A Personal Service Company (PSC): all you need to know
Jason Piper, a senior manager in tax and business law at the ACCA gave evidence to a Lords enquiry into Personal Service Companies. Here, exclusively for ContractorUK, he explains what a PSC is; where the term PSC is used and why it matters for the future.
What is a PSC, and why does it matter?
PSC is the abbreviation used for Personal Service Company. It crops up a lot in HMRC’s manuals, and wider discussions around flexible service provision. The use of PSCs to avoid tax is one of the prime targets of the IR35 legislation, which seeks to ensure that employment taxes are paid on employment-type relationships. As a concept it’s been central to much of the thinking and conversations around IR35 since 1999. However, remarkably for such an important aspect of the whole field, it’s not a term which has ever been legally defined in the UK, and cannot be found anywhere in the legislation itself.
Where is the term used?
Although there’s no statutory definition of PSC, HMRC use it extensively in their (non-binding) guidance and consultations. Most of the explanations of the abbreviation highlight the legal form (‘limited liability company’) and the ownership structure (owned by one individual, or with close family members or civil partner). However, they all include the word “typically”, which is fine for non-binding guidance or to illustrate a general point but no use at all to a lawyer who is trying to establish definitive liability.

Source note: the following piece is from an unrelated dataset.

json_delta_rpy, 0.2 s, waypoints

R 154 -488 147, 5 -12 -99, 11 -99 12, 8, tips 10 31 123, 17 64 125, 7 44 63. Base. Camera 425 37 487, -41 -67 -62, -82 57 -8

The HMRC Employment Status manual has a section on “Meaning of Specified Employment Intermediary – Personal Service Companies (PSCs).” But even then, the term PSC is used without being properly defined, and crucially the guidance notes that the PSC might supply one worker, many workers or the services of another PSC. What matters is not the legal forms in use, but the actual activities undertaken.
Does the term PSC have any legal weight?
The shortcomings of the attempts at definition become particularly apparent when we try to match the term up to the actual application of tax law. The IR35 rules, more properly known as the Intermediaries legislation, don’t just apply to companies; there are provisions which extend it to partnerships and even individuals which stand between the end-users and the individual whose services are supplied. What really matters under IR35 is not the names or legal structures employed, it’s what actually happens, however you facilitate it. HMRC have more than once used “PSC” as a substitute for the term “intermediary” in their consultation documents, despite the fact that in their own terms they acknowledge that they’re addressing more than just companies.
So PSC is a term which isn’t legally defined, and with the legislation framed the way it is at the moment, it wouldn’t matter even if it was, since 1) PSCs could theoretically operate without triggering IR35 and 2) IR35 could be triggered by arrangements not using PSCs. The broad range of possible outcomes is a function of the flexibility of UK company law, which allows the limited company form to be used for businesses of any size or character.
Why does it matter for the future?
We’ve had suggestions for alternatives which might bridge the gap, but the company law authorities are wary of creating additional legal business forms simply to solve something perceived as a tax problem. Legal forms tend to hang around for a very long time (the models we’re used to in the UK mostly date back to the end of the C19th and early C20th), and once they’re embedded into the economy, it’s almost impossible to remove one. Tax rules however are notorious for changing regularly, so the reticence to create an enduring response to what may be a temporary problem is understandable, if frustrating.
A significant proportion of the tax lost through disguised self-employment is attributed to (company) PSC structures. Historically, the emphasis on creating rules which are able to catch such structures (even if they can also capture other common legal setups), has made sense, as the compliance burden has been subject to the filter of HMRC only targeting its compliance efforts on businesses which both carry all the hallmarks of a PSC -- and appear to be engaged in providing services that could mimic employment. It’s part of the nature of an anti-avoidance rule that it needs flexibility to expand to cover whatever new practices emerge in response to the initial clampdown.
However, where the risk of tax failure falls upon a third party, they will have good commercial reason to minimise that risk, either by addressing it or avoiding it. The rules (since April 2017) for public sector engagements fundamentally change the character of the compliance administrative burden, placing a risk on end-users if they fail to apply IR35 when due. That in turn means that there’s a need for clear, effective and unambiguous legislation, based on legally certain concepts. Useful though ‘PSC’ is as shorthand in general discussions, it’s not so helpful in real world compliance processes.